Prosper Voglet, excepté en 1880, où le rapprochement de la vieille AIT, avec Brismée notamment, avec l’extrême gauche, y compris anarchiste, pour faire pièce aux modérés qui l’emportent à l’époque, peut faire illusion, n’a jamais côtoyé les milieux anarchistes. Il ne peut en aucun cas être considéré comme tel.

Prosper Voglet est marié à Pauline Junes. Il est le père de quatre enfants dont une fille qui vit en 1873 en concubinage avec le communard Gustave Mondet (né en 1839), typographe originaire de Rouen.
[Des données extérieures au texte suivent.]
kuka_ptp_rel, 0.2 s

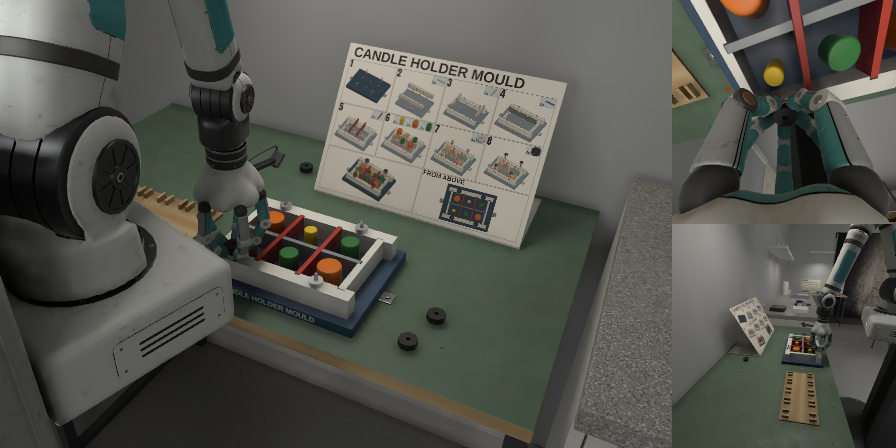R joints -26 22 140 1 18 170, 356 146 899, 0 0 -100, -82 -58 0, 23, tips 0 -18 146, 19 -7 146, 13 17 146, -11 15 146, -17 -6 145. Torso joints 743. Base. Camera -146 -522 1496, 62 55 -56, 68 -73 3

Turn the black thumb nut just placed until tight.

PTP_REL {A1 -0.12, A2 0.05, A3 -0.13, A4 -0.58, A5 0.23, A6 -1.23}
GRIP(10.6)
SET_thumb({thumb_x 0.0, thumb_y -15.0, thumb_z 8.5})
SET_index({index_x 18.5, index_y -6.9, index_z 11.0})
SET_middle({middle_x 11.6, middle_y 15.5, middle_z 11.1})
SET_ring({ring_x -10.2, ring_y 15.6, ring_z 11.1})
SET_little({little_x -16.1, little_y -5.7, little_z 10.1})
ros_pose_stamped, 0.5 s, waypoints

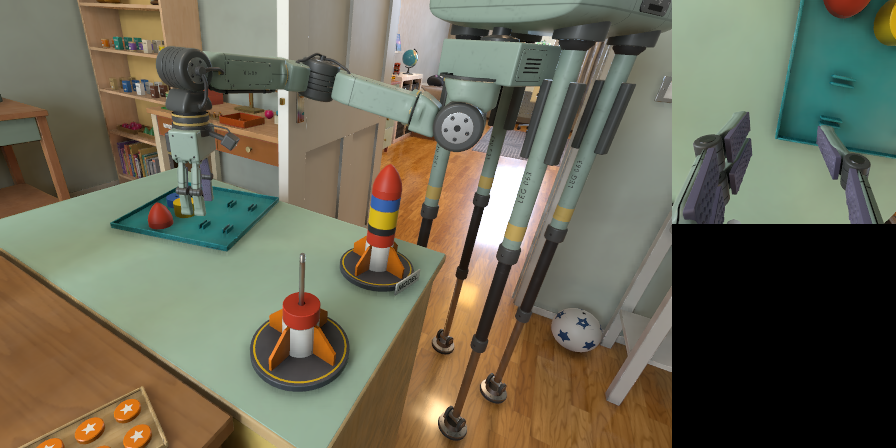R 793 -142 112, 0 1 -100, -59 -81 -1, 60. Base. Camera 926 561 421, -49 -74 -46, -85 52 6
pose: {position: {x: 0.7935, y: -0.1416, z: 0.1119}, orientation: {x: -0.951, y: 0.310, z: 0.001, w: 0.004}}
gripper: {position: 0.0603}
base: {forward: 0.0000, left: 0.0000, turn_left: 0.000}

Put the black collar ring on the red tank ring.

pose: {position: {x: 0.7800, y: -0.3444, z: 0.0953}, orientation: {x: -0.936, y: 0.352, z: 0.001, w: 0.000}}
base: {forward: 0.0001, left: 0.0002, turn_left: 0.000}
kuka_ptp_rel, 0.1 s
Il est le frère de Philippe (né en 1821 ?), fondeur en caractères en 1842, de François-Désiré (né en 1826), typographe, de Joseph (né en 1835 ?), typographe chez Désiré Brismée, et d’Adolphe (né en 1839 ?), typographe. Plusieurs d’entre eux sont mêlés aux organisations laïques et démocratiques, certains apparaissent parmi les responsables du syndicat. Cela fait une sacrée tribu autour de Désiré Brismée, devenu leur beau-père qui a leur âge ou est de peu leur aîné, souvent leur patron. Excepté Désiré mais sans doute (comme Jules d’ailleurs), s’agit-il plutôt d’un fils de Prosper, qualifié parfois de Voglet fils, alors que Prosper est appelé « Voglet père », qui a fréquenté les Solidaires mais surtout Emmanuel Chauvière et les anarchistes en 1879-1880 - la Ligue collectiviste anarchiste mais sans y avoir aucune responsabilité et sans y prendre la parole -, tous évoluent dans la mouvance social-démocrate symbolisée par Désiré Brismée.
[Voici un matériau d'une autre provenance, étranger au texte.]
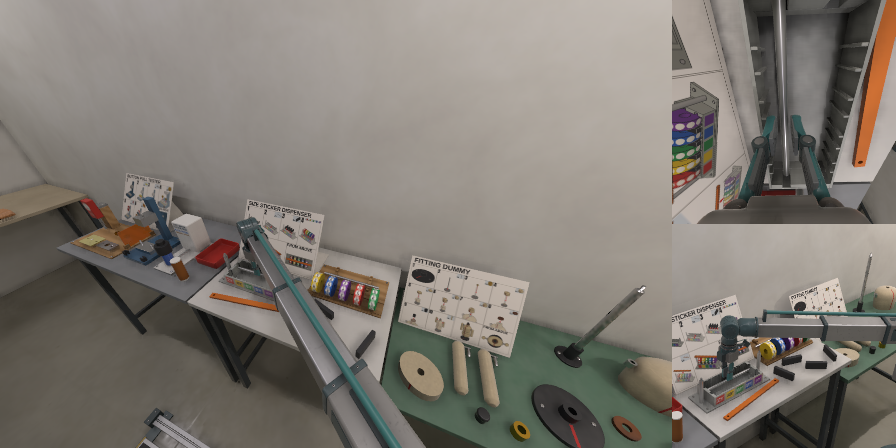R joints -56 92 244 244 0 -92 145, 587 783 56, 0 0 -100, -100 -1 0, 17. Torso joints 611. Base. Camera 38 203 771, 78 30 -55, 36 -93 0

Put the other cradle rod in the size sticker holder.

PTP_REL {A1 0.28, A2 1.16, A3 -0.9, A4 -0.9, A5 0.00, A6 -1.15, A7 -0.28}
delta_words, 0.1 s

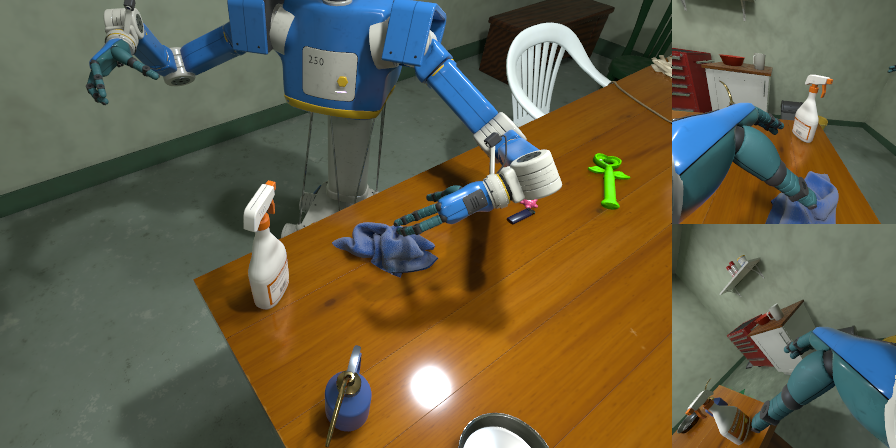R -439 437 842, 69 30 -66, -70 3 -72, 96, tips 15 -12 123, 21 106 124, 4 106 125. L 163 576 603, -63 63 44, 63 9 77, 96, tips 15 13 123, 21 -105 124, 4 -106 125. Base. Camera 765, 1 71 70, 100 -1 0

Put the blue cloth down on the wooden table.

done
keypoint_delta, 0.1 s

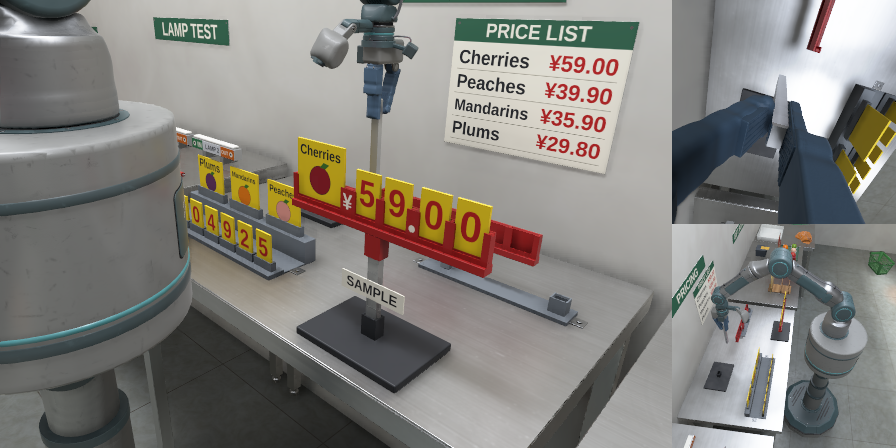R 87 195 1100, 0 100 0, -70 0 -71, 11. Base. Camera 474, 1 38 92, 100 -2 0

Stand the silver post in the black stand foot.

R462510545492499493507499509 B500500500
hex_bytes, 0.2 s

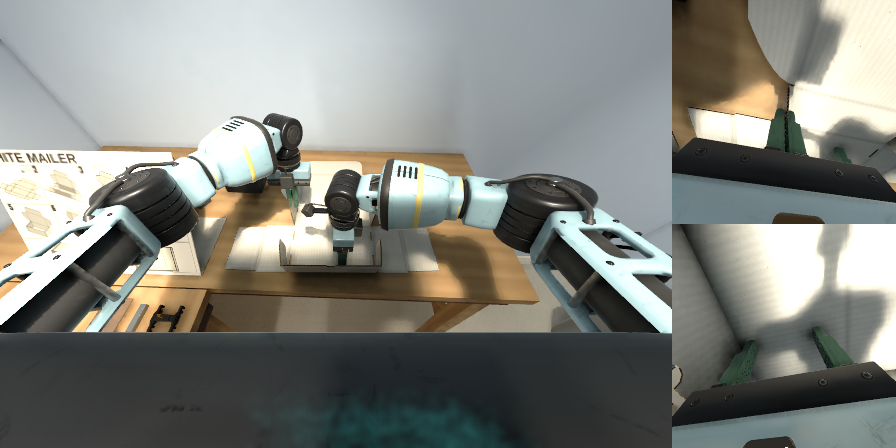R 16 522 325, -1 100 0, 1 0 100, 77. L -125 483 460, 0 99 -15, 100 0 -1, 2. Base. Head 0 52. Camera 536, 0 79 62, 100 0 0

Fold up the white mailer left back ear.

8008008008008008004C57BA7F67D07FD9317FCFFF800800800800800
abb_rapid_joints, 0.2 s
Prosper Voglet figure dans L’hydre du socialisme en Belgique, caricature parue dans La Bombe du 21 juin 1879.

Pour citer cet article :
https://maitron.fr/spip.php?article142365, notice VOGLET Prosper, Justin. [Belgique] par Jean Puissant, version mise en ligne le 12 octobre 2012, dernière modification le 6 décembre 2023.

Par Jean Puissant

ŒUVRE : Le Progrès, poème en 4 chants, Bruxelles, Imprimerie Brismée, 1863 − Les Jésuites. Lamentations et imprécations (affaire De Bück), Bruxelles, Imprimerie Brismée, 1864.

SOURCES : MANFREDONIA G., La chanson anarchiste en France des origines à 1914, Paris, 1997, p. 346 − PUISSANT J., « Prosper Voglet, musicien ambulant aveugle », La vie en musique, Cahiers de la Fonderie, n° 25, mai 2001, p. 84-86 − Site : www.demercollectief.be.